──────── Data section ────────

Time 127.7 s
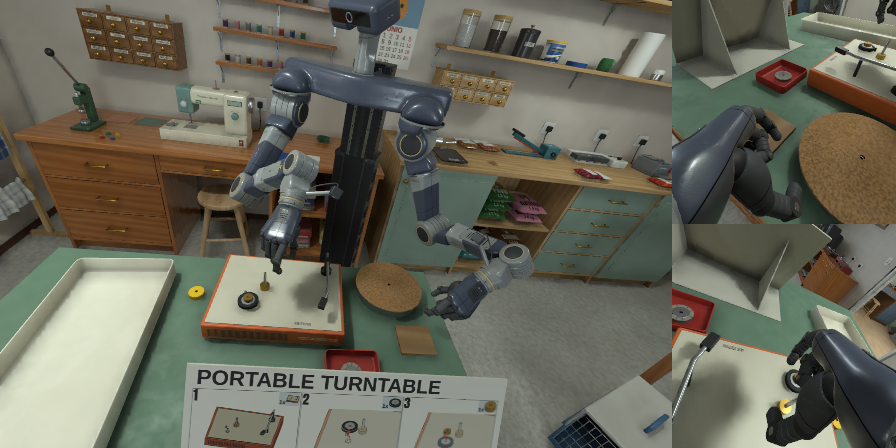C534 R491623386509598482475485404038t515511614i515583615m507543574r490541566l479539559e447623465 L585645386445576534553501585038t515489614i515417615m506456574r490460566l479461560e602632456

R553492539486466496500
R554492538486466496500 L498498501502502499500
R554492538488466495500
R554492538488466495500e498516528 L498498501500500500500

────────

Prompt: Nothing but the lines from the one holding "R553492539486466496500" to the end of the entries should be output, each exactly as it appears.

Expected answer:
R553492539486466496500
R554492538486466496500 L498498501502502499500
R554492538488466495500
R554492538488466495500e498516528 L498498501500500500500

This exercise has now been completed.